[darcs-users] [patch374] the state of the adventure

Fri Sep 3 07:19:13 UTC 2010

Hi,

Max Battcher <me at worldmaker.net> writes:
>> 5) the tests pass, although I had to remove one --xml
>>
>> For point 5, I don't think we should really retain annotate --xml. My guess is
>> that a simple regular language would be much better for both us and darcs-using
>> tools. At least Lele (tracdarcs) agrees. The proposed format (to be
>> implemented) is
>>
>> <patch-hash>  | line of text
>> <patch-hash>  | another line
>> ...
>>
>> which is much easier to parse than the XML and also avoids the validity issues
>> (since we currently don't have code that'd enable us to generate actual valid
>> XML).
>
> Hmm... I'm not sure removing --xml is a good idea in the long-term.

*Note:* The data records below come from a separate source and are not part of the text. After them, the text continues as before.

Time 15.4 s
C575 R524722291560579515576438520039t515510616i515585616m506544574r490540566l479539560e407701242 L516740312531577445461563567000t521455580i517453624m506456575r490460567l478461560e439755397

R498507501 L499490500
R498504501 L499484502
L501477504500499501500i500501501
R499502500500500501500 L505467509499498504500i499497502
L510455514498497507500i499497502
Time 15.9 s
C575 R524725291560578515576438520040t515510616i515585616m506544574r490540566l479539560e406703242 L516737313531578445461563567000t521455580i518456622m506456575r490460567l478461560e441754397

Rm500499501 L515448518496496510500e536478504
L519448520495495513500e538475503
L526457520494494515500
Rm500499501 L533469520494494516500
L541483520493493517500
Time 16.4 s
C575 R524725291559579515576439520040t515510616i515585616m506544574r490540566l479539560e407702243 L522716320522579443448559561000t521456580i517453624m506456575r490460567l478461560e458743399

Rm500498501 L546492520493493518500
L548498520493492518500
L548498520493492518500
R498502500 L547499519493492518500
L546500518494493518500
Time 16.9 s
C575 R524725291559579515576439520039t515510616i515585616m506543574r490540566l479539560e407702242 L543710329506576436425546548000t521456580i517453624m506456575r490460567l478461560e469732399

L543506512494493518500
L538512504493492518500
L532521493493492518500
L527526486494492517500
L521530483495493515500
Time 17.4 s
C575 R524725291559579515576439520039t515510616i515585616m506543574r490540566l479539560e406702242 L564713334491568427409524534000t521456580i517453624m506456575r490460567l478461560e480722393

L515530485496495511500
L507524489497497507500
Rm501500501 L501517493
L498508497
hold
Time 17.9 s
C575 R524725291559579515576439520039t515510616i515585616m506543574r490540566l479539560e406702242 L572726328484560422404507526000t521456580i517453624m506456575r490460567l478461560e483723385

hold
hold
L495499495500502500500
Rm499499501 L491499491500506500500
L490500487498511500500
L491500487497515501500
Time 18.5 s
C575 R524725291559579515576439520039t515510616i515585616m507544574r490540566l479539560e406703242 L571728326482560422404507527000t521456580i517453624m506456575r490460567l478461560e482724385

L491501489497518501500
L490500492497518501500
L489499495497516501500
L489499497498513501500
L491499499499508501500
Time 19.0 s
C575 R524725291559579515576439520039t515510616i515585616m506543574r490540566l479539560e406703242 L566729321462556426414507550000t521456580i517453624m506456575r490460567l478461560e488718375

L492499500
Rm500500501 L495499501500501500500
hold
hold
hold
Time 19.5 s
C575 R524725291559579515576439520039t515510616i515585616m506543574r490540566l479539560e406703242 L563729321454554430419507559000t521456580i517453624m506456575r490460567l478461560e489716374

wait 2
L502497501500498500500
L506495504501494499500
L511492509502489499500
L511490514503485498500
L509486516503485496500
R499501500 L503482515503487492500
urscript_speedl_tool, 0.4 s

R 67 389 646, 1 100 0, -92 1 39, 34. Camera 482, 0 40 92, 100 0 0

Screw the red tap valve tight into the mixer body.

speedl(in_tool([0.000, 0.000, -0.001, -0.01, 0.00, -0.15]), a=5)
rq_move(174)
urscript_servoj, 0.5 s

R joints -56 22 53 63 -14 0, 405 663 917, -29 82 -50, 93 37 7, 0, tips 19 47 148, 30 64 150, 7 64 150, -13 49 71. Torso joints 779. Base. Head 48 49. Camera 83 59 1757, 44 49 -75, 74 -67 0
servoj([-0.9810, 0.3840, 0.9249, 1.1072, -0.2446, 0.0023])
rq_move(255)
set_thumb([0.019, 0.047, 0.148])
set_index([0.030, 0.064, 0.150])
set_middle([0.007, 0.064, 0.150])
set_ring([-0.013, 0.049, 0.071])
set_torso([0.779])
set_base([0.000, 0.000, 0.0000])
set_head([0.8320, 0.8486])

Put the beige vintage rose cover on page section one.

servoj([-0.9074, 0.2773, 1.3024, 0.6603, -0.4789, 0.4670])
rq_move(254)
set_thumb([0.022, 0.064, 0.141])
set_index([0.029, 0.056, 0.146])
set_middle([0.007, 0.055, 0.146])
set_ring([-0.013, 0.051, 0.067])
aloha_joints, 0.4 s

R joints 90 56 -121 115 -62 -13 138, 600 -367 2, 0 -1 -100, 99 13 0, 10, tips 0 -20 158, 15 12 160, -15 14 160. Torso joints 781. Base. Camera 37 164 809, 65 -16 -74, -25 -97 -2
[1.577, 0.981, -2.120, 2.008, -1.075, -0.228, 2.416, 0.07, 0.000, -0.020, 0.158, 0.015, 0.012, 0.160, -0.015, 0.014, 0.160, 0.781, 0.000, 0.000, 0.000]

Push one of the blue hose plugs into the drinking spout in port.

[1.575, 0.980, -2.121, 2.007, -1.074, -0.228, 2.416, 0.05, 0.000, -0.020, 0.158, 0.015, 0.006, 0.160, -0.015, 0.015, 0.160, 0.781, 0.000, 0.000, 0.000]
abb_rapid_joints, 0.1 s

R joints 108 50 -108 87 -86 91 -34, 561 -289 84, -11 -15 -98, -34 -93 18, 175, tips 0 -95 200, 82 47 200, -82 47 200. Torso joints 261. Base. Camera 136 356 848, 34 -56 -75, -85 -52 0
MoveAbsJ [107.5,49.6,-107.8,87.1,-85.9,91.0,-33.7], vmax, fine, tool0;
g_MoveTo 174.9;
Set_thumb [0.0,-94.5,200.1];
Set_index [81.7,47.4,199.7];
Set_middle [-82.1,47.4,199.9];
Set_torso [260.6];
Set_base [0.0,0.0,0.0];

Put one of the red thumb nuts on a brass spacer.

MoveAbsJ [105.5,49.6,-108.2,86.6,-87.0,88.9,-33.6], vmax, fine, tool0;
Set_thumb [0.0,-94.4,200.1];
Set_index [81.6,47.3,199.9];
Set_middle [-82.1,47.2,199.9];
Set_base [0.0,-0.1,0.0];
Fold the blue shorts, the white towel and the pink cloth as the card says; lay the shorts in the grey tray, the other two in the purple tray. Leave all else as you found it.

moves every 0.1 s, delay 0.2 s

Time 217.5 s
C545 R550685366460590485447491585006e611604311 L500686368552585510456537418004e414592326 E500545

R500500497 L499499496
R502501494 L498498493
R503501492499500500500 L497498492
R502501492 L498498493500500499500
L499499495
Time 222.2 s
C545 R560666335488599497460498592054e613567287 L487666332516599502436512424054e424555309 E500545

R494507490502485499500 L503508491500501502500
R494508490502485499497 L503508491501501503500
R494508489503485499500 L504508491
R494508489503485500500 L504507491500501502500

No matter
> how easy to parse the output is on day one, it isn't guaranteed to stay that
> way and eventually you get into compatibility fights between those that wish to
> keep the output parse-able (particularly with older tools) and those that want
> "prettier" output for humans. That is never a good place to end up.

I am not sure I see your point. The above is a dedicated
machine-readable format. The human readable variant is different. (See
the start of this thread or http://pastebin.dqd.cz/hSYd/ for example.)
Also, the format split (machine/human) should make it easy enough to
evolve the 'human' format without compromising compatibility.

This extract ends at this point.